Nacido en 1930 en Donostia, hijo de un combativo carpintero granadino anarquista y de una cigarrera donostiarra, Artemio Zarco perdió a su padre en el frente del Gorbea. Ese mismo día, su mujer y sus hijos vivían el bombardeo de Durango. Artemio conservaba las gafas que llevaba su padre en el bolsillo en el momento de fallecer. Exiliados, los Zarco llegaron a Burdeos, donde pasaron por un campo de concentración y, ante el avance nazi, volvieron a Donostia.
Licenciado en Derecho, comenzó a ejercer en 1954. Fue defensor de presos antifranquistas y, en 1965, fue vetado por el Gobernador Civil de Gipuzkoa para dirigir el Colegio de Abogados del territorio -Artemio le había puesto antes en ridículo-. En 1968 fue encarcelado y luego confinado cuatro meses en Albarracín durante el estado de excepción tras la muerte de Melitón Manzanas.
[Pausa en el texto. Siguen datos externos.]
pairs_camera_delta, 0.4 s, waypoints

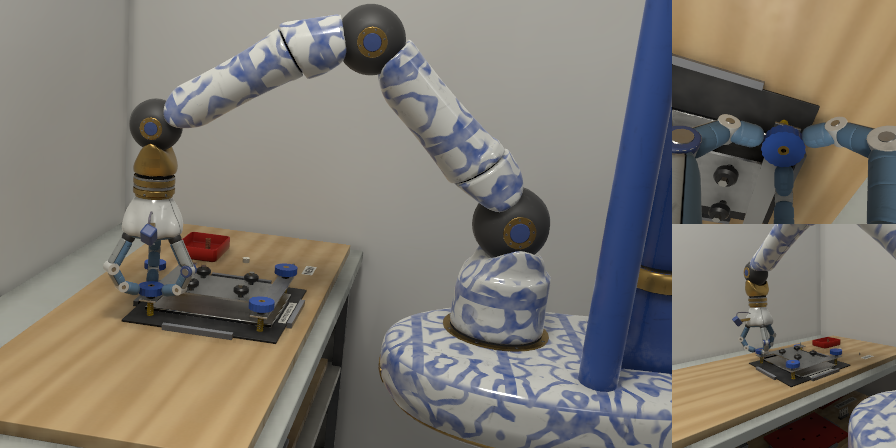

En 1970 formó parte del equipo de abogados que defendió a los presos vascos en el Proceso de Burgos.
«Siempre he sido francotirador -reconocía el pasado mes de abril en otra entrevista concedida este diario-. Siempre he ido por libre; mis opciones estaban en un lado determinado, pero dentro de ese lado no he querido someterme».
Aficionado a la música clásica, fue también fundador, junto con Juan Cruz Unzurrunzaga, de la galería Altxerri. Otras de sus aficiones eran la pintura naif y bañarse todos los días, no importaba la climatología, en La Concha. Publicó ocho libros, entre ellos «Satiricón» (2005), una selección de sus columnas, en las que nos habló de historia, de sus viajes con su mujer Pepita, nos hizo reír con sus historias de abogados y, sobre todo, nos dijo «cómo sobrevivir frente a tanto horror como existe, a tanta injusticia, a tanta canallada». Él, por de pronto, tenía una máxima: Hacia los que viven del ejercicio de poder, hay que aplicar la presunción de culpabilidad.